Druty 3,75 mm; włóczka skarpetkowa 75% wełna, 25% poliamid, 420 m/100 g; podwójna nitka; zużycie 75-85 g na parę
Druty 4,5 mm; włóczka Magic Design", 80% akryl, 20% wełna 180 m/100 g;
zużycie ok. 95 g
Dziękuję za tak wspaniałe i piękne komentarze pod postem z kamizelką mojej mamy, na pewno przekażę jej wszystkie życzenia. Mama ostatnio wydziergała dla siebie sweterek i z tego co widzę, robi następny. Da się zauważyć, że tej zimy jest w zupełnie niezłej formie. Na wiosnę, kiedy zacznie się praca w ogrodzie, na robótki już nie będzie miała czasu.
18 komentarzy:
Ale fajne ciepluchy. Ja w takich śmigam po domku. Pozdrawiam.
Zawsze przydatne i fajne te paseczki. Bardzo mnie się podobają. Możesz pokazać następne udziergi mamy. Dobrze, ze dzierga a nie myśli o chorobach. Dołączam się do życzeń w zdrówku dla Was obu.
Małe formy . akurat , po pierwszej trzeba robić drugą i często na nią zapał mija . Osiem par to chyba dwa swetry jak nic.Dla mnie duży wyczyn . Jak nic strzeli ci 54 projekty w
roku.
Oj, niby nie ma zimy ale skarpety zawsze się przydadzą.
Bardzo ładne. Że też takich ładnych to w sklepach nie ma.Ostatnio musiałam kupić białe bo innych wełniaczków nie było.
Miłego, ;)
Małe jest piękne i tak jest z Twoimi skarpetami. Fajna kolorystyka, ale najważniejsze, że są ciepłe. Serdecznie pozdrawiam :)

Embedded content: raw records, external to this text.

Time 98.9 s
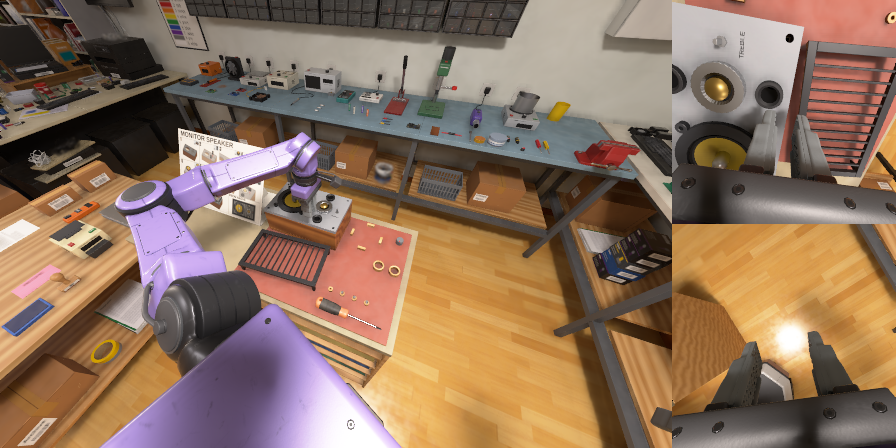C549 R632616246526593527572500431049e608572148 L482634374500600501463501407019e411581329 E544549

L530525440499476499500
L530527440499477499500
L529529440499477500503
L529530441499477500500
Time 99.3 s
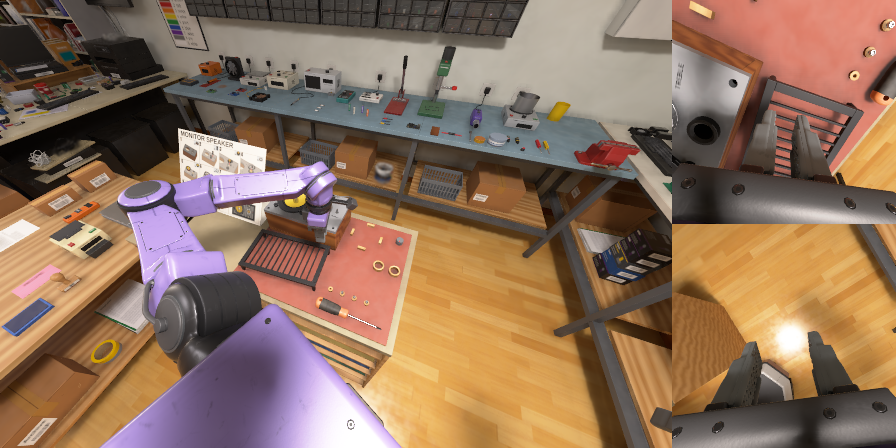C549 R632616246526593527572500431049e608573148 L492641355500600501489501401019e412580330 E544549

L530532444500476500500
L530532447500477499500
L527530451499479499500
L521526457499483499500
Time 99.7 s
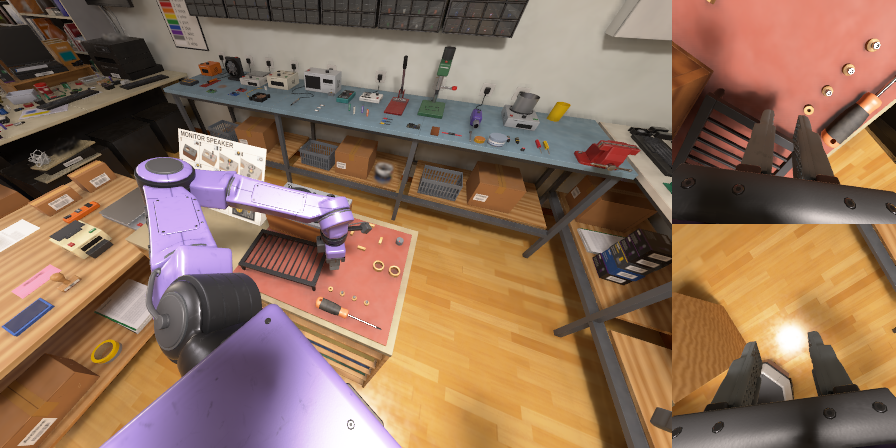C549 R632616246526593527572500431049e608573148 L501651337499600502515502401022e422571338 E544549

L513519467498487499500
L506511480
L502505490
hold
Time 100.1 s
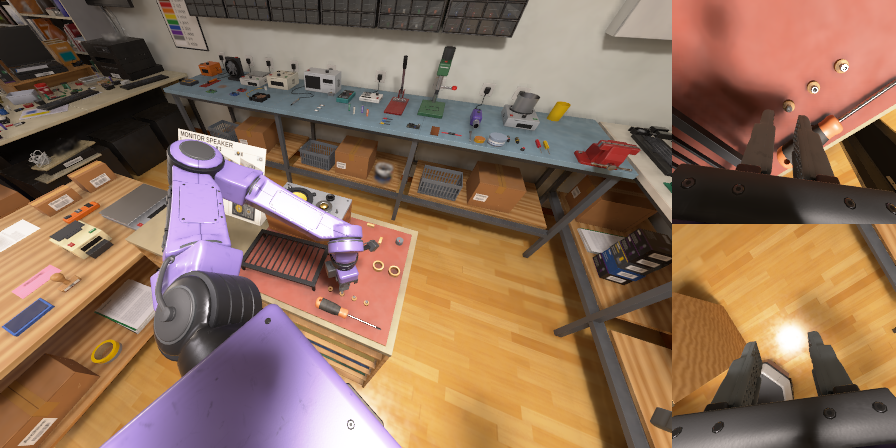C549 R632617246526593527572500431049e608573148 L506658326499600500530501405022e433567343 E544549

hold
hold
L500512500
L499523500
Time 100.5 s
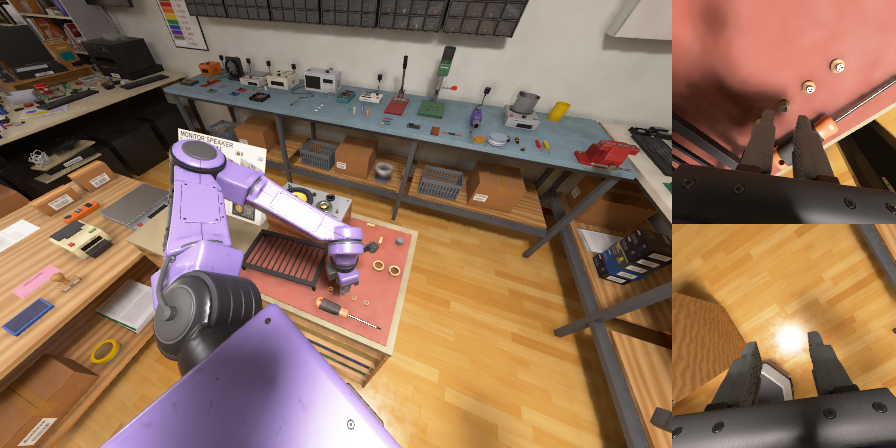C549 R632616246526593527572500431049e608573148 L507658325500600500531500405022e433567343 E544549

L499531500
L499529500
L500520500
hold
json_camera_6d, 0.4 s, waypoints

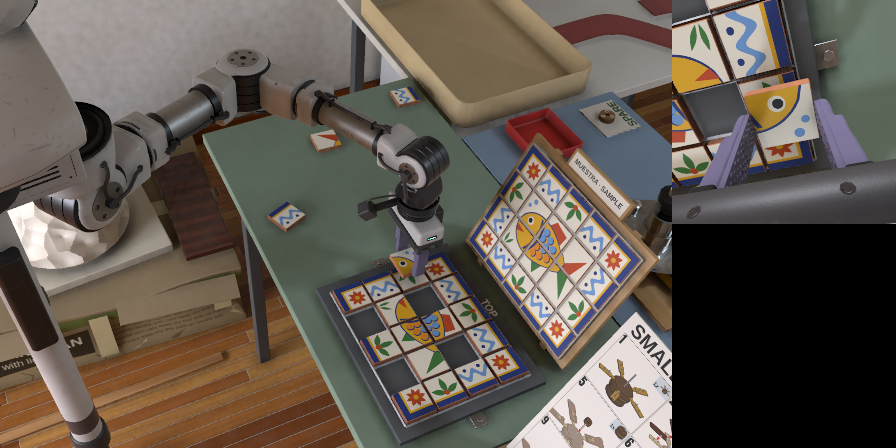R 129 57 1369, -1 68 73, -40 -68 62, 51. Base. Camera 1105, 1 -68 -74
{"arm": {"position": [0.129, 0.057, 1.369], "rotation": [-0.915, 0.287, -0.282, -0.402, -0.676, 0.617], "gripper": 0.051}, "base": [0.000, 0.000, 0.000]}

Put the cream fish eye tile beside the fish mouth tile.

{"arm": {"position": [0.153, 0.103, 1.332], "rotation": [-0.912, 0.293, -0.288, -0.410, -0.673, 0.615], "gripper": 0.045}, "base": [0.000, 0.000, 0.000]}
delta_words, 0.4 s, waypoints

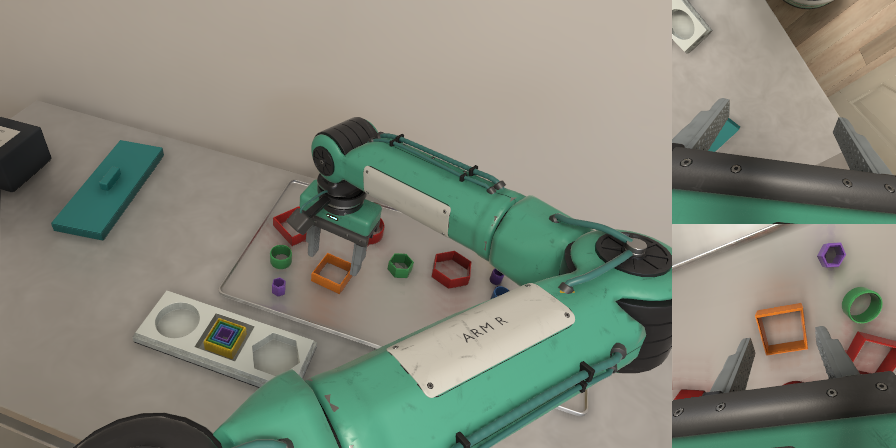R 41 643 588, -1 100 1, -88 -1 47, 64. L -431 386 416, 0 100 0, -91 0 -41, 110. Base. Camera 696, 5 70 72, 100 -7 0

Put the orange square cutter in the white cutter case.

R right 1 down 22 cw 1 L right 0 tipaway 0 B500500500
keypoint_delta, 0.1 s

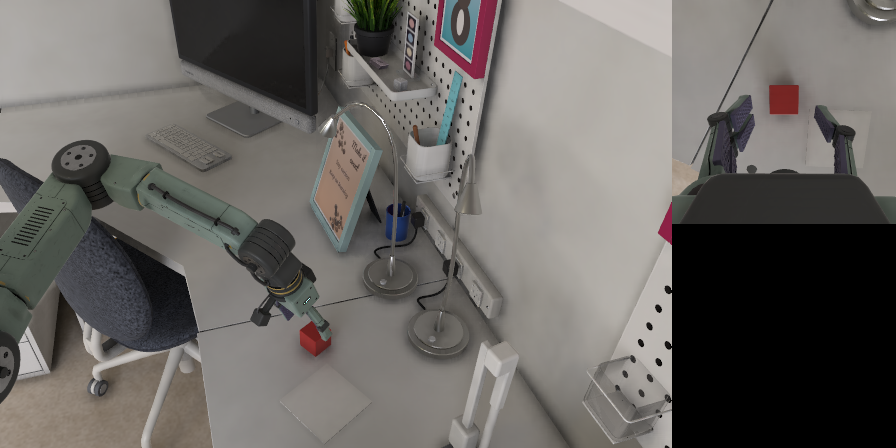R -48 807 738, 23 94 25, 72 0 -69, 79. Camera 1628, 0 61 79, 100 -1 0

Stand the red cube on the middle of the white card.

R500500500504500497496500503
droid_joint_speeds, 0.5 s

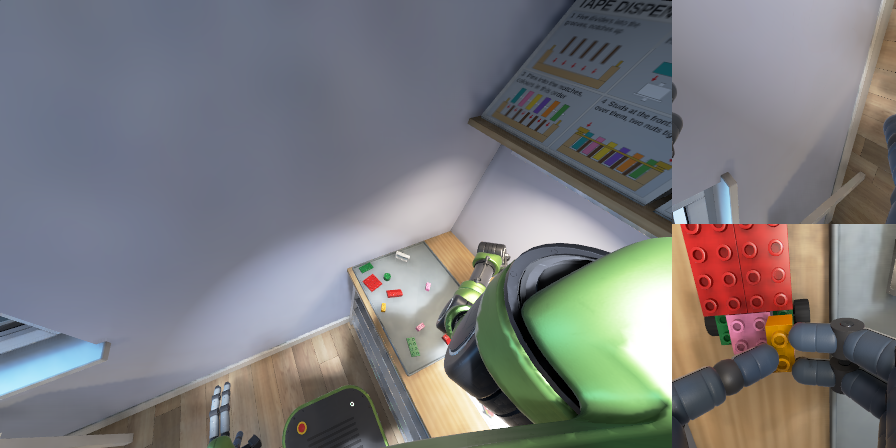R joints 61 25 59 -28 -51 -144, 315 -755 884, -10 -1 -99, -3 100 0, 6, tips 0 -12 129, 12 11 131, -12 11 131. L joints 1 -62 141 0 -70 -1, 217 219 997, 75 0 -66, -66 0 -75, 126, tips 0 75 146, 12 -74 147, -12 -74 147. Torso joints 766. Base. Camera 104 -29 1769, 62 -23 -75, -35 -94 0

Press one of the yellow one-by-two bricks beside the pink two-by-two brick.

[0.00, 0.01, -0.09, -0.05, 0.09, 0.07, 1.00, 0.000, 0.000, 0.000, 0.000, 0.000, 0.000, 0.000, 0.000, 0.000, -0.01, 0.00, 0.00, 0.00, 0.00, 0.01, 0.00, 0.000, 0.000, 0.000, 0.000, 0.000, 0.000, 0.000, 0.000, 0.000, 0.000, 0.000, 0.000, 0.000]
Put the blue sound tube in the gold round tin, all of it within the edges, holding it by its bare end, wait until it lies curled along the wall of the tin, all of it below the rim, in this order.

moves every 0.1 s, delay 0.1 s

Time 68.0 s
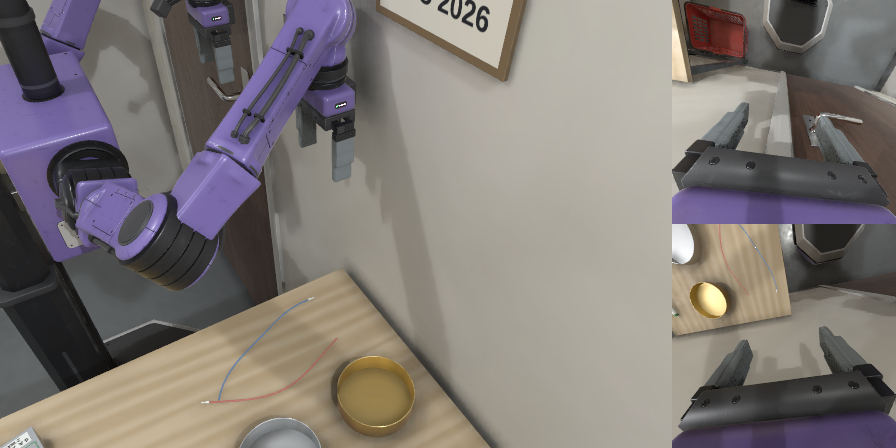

Świetne są te Twoje skarpety :) Pozdrawiam cieplutko :)
Bardzo udane kolejkowe wytwory. Wszystkie ciekawe kolorystycznie, ale ostatnie, jak dla mnie, mają najwięcej uroku:-)
Rewelacyjne skarpetki :-) Takich własnoręcznie wydzierganych nigdy nie jest za dużo :-)
Pozdrawiam serdecznie.
Super skarpety i bardzo fajnie, ze takie kolorowe, radosne:)
Super są Twoje skarpetki, małe udziergi a ile radości i jak ciepło w nóżki. Miłego dnia.
Śliczne skarpety i zapewne bardzo ciepłe. Podziwiam za umiejętność ich dziergania, dla mnie po kilku podejściach i tak czarna magia.
Pani Antonino! Skarpetki piękne, ale ja uwielbiam również swetry, które Pani robi. Z wielką niecierpliwością czekam na każdy następny. Miłego i dobrego dnia.
Pozdrawiam.
Maria
Ja swoją mamy namawiam na robienie skarpet , bo ja nie mam do nich cierpliwości. :-) Chyba u każdej z nas leżą rzeczy do skończenia, u mnie w większości się doczekują (ostatnio kamizelka dla męża po półtora roku).
to jakaś masówka, piekne skarpetusie,
Śliczne skarpety:-) Ja również ostatnio nie mam ,,głowy" do większych form, ale mam nadzieje, że to szybko minie:-) Pozdrawiam serdecznie.
Skarpetki bardzo przydatne:) Ja lubię i wychodzą mi coraz lepiej, co oczywiście cieszy.Pozdrawiam:)
Fajnych skarpetek nigdy za dużo. Super są. Chętnych do ich noszenia z pewnością nie zabraknie.